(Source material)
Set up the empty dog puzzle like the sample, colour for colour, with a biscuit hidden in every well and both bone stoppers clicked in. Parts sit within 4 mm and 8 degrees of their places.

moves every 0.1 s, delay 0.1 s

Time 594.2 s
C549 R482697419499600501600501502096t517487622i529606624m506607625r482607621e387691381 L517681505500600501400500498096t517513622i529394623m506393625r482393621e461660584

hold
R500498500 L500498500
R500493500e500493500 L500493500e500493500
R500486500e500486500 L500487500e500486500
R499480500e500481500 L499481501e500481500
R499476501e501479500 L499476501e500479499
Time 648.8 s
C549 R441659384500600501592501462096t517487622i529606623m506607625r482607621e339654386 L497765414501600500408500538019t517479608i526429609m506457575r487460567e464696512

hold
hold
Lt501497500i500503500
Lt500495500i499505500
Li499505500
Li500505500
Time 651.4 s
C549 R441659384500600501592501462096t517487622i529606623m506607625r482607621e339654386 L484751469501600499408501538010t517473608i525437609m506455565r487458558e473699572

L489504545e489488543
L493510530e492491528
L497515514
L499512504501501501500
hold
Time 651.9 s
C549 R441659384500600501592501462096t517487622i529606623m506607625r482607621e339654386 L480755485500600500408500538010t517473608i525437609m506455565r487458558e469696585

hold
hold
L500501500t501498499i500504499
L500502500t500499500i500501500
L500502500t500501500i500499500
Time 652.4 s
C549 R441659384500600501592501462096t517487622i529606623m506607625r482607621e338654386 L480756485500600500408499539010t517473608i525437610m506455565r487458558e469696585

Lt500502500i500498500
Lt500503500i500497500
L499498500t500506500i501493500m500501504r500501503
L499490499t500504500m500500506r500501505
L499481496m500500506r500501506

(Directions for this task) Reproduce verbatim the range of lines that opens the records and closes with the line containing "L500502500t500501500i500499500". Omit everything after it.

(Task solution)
Set up the empty dog puzzle like the sample, colour for colour, with a biscuit hidden in every well and both bone stoppers clicked in. Parts sit within 4 mm and 8 degrees of their places.

moves every 0.1 s, delay 0.1 s

Time 594.2 s
C549 R482697419499600501600501502096t517487622i529606624m506607625r482607621e387691381 L517681505500600501400500498096t517513622i529394623m506393625r482393621e461660584

hold
R500498500 L500498500
R500493500e500493500 L500493500e500493500
R500486500e500486500 L500487500e500486500
R499480500e500481500 L499481501e500481500
R499476501e501479500 L499476501e500479499
Time 648.8 s
C549 R441659384500600501592501462096t517487622i529606623m506607625r482607621e339654386 L497765414501600500408500538019t517479608i526429609m506457575r487460567e464696512

hold
hold
Lt501497500i500503500
Lt500495500i499505500
Li499505500
Li500505500
Time 651.4 s
C549 R441659384500600501592501462096t517487622i529606623m506607625r482607621e339654386 L484751469501600499408501538010t517473608i525437609m506455565r487458558e473699572

L489504545e489488543
L493510530e492491528
L497515514
L499512504501501501500
hold
Time 651.9 s
C549 R441659384500600501592501462096t517487622i529606623m506607625r482607621e339654386 L480755485500600500408500538010t517473608i525437609m506455565r487458558e469696585

hold
hold
L500501500t501498499i500504499
L500502500t500499500i500501500
L500502500t500501500i500499500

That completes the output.